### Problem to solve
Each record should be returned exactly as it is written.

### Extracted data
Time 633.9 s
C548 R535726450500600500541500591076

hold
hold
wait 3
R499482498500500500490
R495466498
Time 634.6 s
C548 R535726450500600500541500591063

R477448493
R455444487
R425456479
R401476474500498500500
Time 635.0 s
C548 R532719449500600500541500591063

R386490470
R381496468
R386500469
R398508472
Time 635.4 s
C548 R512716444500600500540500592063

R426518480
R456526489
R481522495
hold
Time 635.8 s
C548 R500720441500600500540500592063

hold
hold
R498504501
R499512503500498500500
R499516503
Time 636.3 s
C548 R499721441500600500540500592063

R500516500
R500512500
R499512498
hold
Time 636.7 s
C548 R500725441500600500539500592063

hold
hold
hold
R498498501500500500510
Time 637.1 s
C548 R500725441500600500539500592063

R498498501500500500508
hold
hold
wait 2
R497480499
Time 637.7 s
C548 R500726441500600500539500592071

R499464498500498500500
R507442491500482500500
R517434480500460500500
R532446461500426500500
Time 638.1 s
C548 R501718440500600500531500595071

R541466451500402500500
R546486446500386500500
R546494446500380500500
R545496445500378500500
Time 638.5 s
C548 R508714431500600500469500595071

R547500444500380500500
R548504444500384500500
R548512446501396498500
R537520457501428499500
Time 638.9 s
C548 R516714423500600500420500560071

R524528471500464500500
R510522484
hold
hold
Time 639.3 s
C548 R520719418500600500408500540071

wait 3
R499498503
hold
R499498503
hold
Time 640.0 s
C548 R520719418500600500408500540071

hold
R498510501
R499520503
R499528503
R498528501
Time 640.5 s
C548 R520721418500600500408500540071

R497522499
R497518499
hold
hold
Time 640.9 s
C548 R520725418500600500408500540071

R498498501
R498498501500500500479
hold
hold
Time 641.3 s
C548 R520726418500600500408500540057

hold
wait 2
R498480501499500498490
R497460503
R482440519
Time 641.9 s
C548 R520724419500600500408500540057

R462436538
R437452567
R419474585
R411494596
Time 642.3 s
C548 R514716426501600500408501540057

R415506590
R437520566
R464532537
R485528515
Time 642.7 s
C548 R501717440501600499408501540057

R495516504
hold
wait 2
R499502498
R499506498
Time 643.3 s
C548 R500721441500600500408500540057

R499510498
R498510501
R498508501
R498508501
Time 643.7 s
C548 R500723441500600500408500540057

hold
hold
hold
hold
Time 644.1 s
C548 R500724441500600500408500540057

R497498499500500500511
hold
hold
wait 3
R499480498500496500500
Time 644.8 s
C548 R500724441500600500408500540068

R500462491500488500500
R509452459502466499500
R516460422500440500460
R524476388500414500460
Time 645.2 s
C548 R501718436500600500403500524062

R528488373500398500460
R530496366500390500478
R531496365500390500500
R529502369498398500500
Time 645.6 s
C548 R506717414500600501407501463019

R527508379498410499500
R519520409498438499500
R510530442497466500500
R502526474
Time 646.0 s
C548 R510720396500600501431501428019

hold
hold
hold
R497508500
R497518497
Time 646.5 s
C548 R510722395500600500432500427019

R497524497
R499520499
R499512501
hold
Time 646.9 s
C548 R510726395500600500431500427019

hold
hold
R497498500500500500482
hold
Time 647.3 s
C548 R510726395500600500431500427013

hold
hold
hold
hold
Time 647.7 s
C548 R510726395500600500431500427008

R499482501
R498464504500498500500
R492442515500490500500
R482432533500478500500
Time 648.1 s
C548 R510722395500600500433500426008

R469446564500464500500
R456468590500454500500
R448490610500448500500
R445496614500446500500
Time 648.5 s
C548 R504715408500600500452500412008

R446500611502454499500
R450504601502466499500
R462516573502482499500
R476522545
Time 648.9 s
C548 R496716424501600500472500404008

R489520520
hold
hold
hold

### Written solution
Time 633.9 s
C548 R535726450500600500541500591076

hold
hold
wait 3
R499482498500500500490
R495466498
Time 634.6 s
C548 R535726450500600500541500591063

R477448493
R455444487
R425456479
R401476474500498500500
Time 635.0 s
C548 R532719449500600500541500591063

R386490470
R381496468
R386500469
R398508472
Time 635.4 s
C548 R512716444500600500540500592063

R426518480
R456526489
R481522495
hold
Time 635.8 s
C548 R500720441500600500540500592063

hold
hold
R498504501
R499512503500498500500
R499516503
Time 636.3 s
C548 R499721441500600500540500592063

R500516500
R500512500
R499512498
hold
Time 636.7 s
C548 R500725441500600500539500592063

hold
hold
hold
R498498501500500500510
Time 637.1 s
C548 R500725441500600500539500592063

R498498501500500500508
hold
hold
wait 2
R497480499
Time 637.7 s
C548 R500726441500600500539500592071

R499464498500498500500
R507442491500482500500
R517434480500460500500
R532446461500426500500
Time 638.1 s
C548 R501718440500600500531500595071

R541466451500402500500
R546486446500386500500
R546494446500380500500
R545496445500378500500
Time 638.5 s
C548 R508714431500600500469500595071

R547500444500380500500
R548504444500384500500
R548512446501396498500
R537520457501428499500
Time 638.9 s
C548 R516714423500600500420500560071

R524528471500464500500
R510522484
hold
hold
Time 639.3 s
C548 R520719418500600500408500540071

wait 3
R499498503
hold
R499498503
hold
Time 640.0 s
C548 R520719418500600500408500540071

hold
R498510501
R499520503
R499528503
R498528501
Time 640.5 s
C548 R520721418500600500408500540071

R497522499
R497518499
hold
hold
Time 640.9 s
C548 R520725418500600500408500540071

R498498501
R498498501500500500479
hold
hold
Time 641.3 s
C548 R520726418500600500408500540057

hold
wait 2
R498480501499500498490
R497460503
R482440519
Time 641.9 s
C548 R520724419500600500408500540057

R462436538
R437452567
R419474585
R411494596
Time 642.3 s
C548 R514716426501600500408501540057

R415506590
R437520566
R464532537
R485528515
Time 642.7 s
C548 R501717440501600499408501540057

R495516504
hold
wait 2
R499502498
R499506498
Time 643.3 s
C548 R500721441500600500408500540057

R499510498
R498510501
R498508501
R498508501
Time 643.7 s
C548 R500723441500600500408500540057

hold
hold
hold
hold
Time 644.1 s
C548 R500724441500600500408500540057

R497498499500500500511
hold
hold
wait 3
R499480498500496500500
Time 644.8 s
C548 R500724441500600500408500540068

R500462491500488500500
R509452459502466499500
R516460422500440500460
R524476388500414500460
Time 645.2 s
C548 R501718436500600500403500524062

R528488373500398500460
R530496366500390500478
R531496365500390500500
R529502369498398500500
Time 645.6 s
C548 R506717414500600501407501463019

R527508379498410499500
R519520409498438499500
R510530442497466500500
R502526474
Time 646.0 s
C548 R510720396500600501431501428019

hold
hold
hold
R497508500
R497518497
Time 646.5 s
C548 R510722395500600500432500427019

R497524497
R499520499
R499512501
hold
Time 646.9 s
C548 R510726395500600500431500427019

hold
hold
R497498500500500500482
hold
Time 647.3 s
C548 R510726395500600500431500427013

hold
hold
hold
hold
Time 647.7 s
C548 R510726395500600500431500427008

R499482501
R498464504500498500500
R492442515500490500500
R482432533500478500500
Time 648.1 s
C548 R510722395500600500433500426008

R469446564500464500500
R456468590500454500500
R448490610500448500500
R445496614500446500500
Time 648.5 s
C548 R504715408500600500452500412008

R446500611502454499500
R450504601502466499500
R462516573502482499500
R476522545
Time 648.9 s
C548 R496716424501600500472500404008

R489520520
hold
hold
hold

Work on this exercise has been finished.